Maximum overig shredderafval
Het Afvalplan Shredderafval bevat als noviteit dat de inperking van het te storten materiaal voor ‘overig shredderafval’ wordt gelijkgesteld aan het maximumpercentage dat geldt voor het shredderafval van autowrakken. Dat maximum bedraagt 5% van de input van de eerste shredder. De consistente samenstelling van het auto-shredderafval is echter niet te vergelijken met het complexe shredderafval, dat ontstaat uit o.a. welvaartsschroot en AEEA. Het opnemen van een maximum voor overig shredderafval van 5% van de totale input van de eerste shredderinstallatie is om die redenen technisch en financieel-economisch niet te realiseren.
Doordobberen
Met het beschrijven van ketens en her en der wat oproepjes aan producenten en ontwerpers om mogelijk secundaire grondstoffen in te zetten, en vooral ook te denken aan circulariteit bij het ontwerpen van nieuwe producten, maak je geen Circulair Materialen Plan. Voor een instrument dat bijdraagt aan de noodzakelijke overgang naar een Circulaire Economie is een beleidskader nodig dat de rol van secundaire grondstoffen erkent. Het moet ook beleidsmatig voorbereidingen treffen om de inzet van hoogwaardige secundaire grondstoffen te stimuleren. Daarvan is in dit ontwerp CMP geen sprake. Integendeel zelfs. Het is ‘doordobberen’ op een achterhaald lineair afvalstoffenbegrip van 50 jaar geleden. Nergens in dit CMP wordt zelfs maar de intentie geuit om die afvalstoffendefinitie naar de toekomst toe te willen veranderen. Dit alles maakt het huidige ontwerp-CMP onbruikbaar als instrument om de transitie naar de Circulaire Economie te ondersteunen. Eerder zet het de rem hierop.

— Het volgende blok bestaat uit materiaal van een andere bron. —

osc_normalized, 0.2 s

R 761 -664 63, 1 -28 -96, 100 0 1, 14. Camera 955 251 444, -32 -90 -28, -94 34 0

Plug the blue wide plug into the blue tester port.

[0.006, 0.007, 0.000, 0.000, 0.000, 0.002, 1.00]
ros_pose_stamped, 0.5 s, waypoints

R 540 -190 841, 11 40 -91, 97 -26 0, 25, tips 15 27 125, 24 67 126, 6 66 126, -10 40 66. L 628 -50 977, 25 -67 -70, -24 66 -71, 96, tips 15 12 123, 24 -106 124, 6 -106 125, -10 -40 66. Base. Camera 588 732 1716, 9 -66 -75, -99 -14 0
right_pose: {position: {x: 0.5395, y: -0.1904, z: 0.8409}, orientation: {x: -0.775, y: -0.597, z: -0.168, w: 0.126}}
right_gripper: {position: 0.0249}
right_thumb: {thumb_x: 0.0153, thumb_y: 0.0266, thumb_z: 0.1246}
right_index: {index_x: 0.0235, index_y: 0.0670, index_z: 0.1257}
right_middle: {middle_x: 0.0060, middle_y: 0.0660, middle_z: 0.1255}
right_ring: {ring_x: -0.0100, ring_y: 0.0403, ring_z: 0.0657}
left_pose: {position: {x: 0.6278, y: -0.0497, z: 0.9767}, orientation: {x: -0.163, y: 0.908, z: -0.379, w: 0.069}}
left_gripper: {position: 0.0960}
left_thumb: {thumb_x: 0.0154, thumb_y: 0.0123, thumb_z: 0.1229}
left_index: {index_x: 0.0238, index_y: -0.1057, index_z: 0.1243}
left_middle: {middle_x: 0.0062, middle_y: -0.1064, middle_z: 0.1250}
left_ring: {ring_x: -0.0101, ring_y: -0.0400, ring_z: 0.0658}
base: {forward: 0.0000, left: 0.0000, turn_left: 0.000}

De MRF heeft samen met andere recyclingorganisaties het ministerie uitgenodigd om te bespreken hoe we het Circulair Materialen Plan kunnen ombuigen naar een raamwerk waarmee wij als maatschappij de sprong naar de Circulaire Economie wel kunnen realiseren. Een circulaire economie waarbij beleid en regelgeving de randvoorwaarden hebben gecreëerd voor een circulaire productie en hoogwaardige recyclingstromen als metalen worden erkend als waardevolle en essentiële, secundaire grondstofstroom. De MRF zal dit ook neerleggen bij de Tweede Kamer. Meerdere Kamerleden hebben al aangekondigd om over dit CMP een Rondetafelsessie in de Kamer te gaan organiseren.